THE OBIT PAGE: Cleto Escobedo III, a saxophonist and leader of the house band for comedian Jimmy Kimmel’s late night show, and a close friend of Kimmel’s since they were boys growing up in Las Vegas, has died at age 59. No cause was given.
Kimmel was in tears talking about it.
Escobedo’s band, Cleto and the Cletones, has been with “Jimmy Kimmel Live!” since the show went on the air in 2003. “Cleto and I have been inseparable since I was 9 years old,” Kimmel wrote on Instagram. “The fact that we got to work together every day is a dream neither of us could ever have imagined would come true.”
Escobedo’s father, Cleto Jr., came out of retirement to play with his son.
THE SPIN RACK: In one of his last letters to shareholders as CEO of the business conglomerate Berkshire Hathaway, Warren Buffett said he would speed up plans to give away much of his $150 billion fortune to his children’s philanthropic foundations. “My children are now at their prime in respect to experience and wisdom but have yet to enter old age,” The 95-year-old Buffett said of his daughter and two sons, who range in age from 67 to 72. — A Utah judge this week rejected a congressional map proposed by the state’s Republican legislature, instead ordering the use of a map drawn by a centrist coalition that had filed a lawsuit challenging the Republican proposal.
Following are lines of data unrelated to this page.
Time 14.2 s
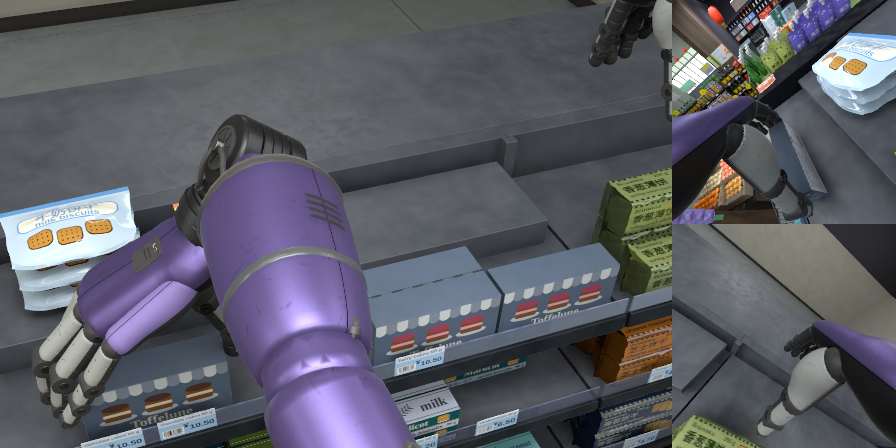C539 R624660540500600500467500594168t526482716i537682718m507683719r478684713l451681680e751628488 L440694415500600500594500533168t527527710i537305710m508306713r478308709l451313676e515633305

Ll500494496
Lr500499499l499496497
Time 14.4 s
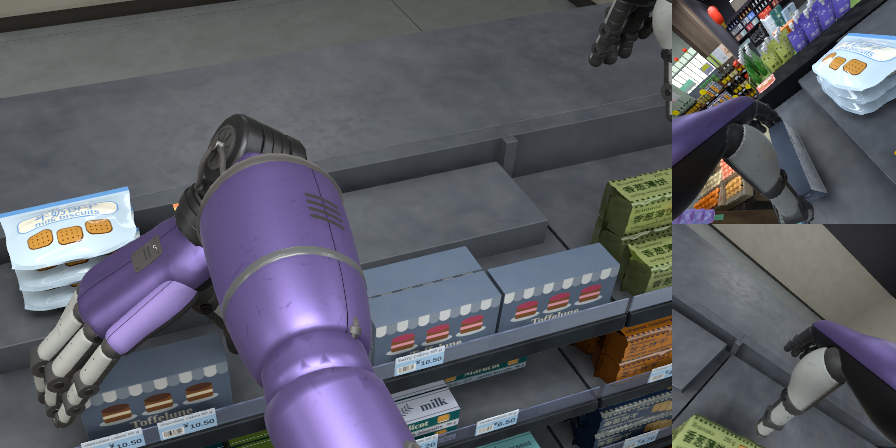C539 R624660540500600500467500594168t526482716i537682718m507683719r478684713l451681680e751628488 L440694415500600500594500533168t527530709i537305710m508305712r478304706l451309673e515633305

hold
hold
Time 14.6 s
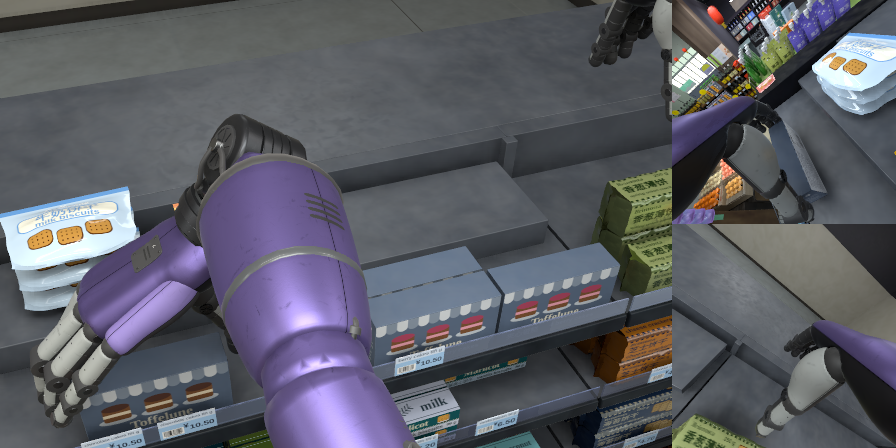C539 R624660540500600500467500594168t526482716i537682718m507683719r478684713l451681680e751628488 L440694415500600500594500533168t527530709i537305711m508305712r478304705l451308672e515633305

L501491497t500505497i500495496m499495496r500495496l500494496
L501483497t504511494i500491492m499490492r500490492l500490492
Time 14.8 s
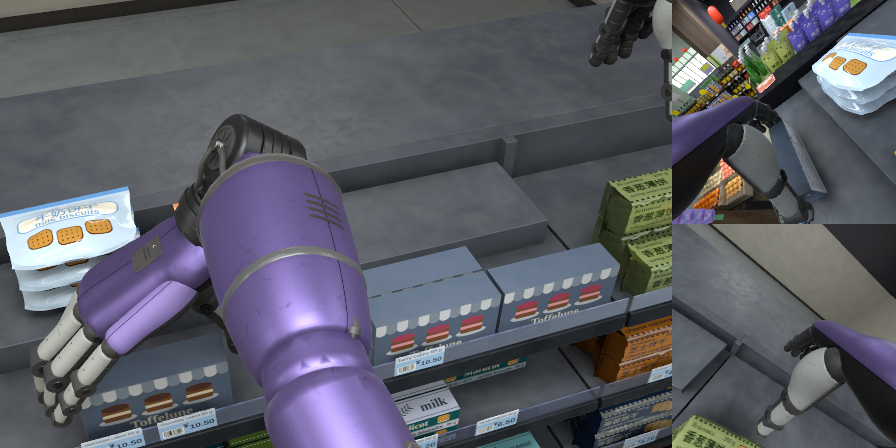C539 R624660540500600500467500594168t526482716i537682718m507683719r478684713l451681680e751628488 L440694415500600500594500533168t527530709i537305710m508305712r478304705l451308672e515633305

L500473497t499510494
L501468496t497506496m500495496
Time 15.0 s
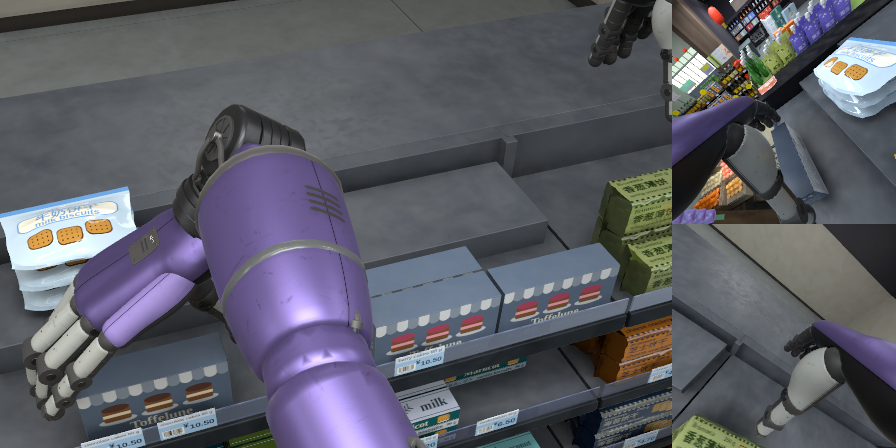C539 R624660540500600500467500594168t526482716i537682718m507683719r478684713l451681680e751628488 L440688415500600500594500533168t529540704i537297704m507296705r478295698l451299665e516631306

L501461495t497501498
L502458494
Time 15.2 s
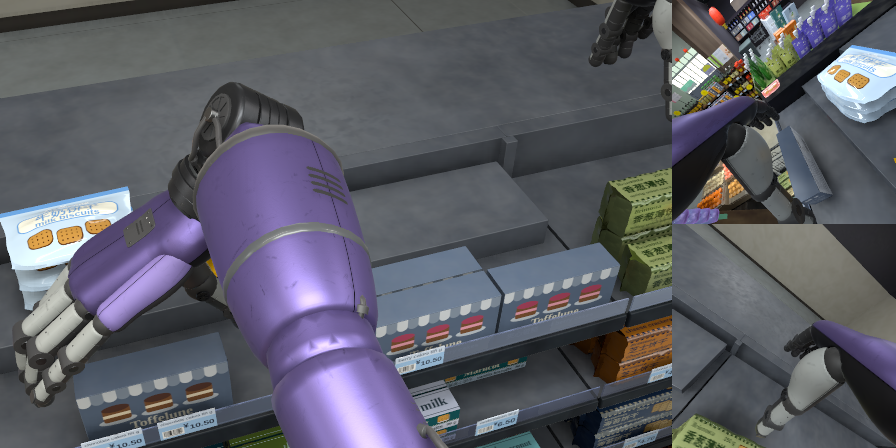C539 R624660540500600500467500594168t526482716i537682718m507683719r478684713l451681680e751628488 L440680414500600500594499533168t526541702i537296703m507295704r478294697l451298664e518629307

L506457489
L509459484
The Republicans, who had tried to carve up the state in their own favor, vowed to fight the ruling, calling it an “Activist Map Decision.” — A 2,500-foot bridge in China that was completed earlier this year partially collapsed under a landslide on the mountain where it was built.
BELOW THE FOLD: The Marion County government in central Kansas has agreed to pay $3 million to several parties and apologize for a 2023 raid on the local newspaper, the Marion County Record, searching for the source of purportedly leaked information involving a story never published.
The money goes to the paper’s editor, two reporters, the publishing company, and the city’s former vice mayor whose home was searched.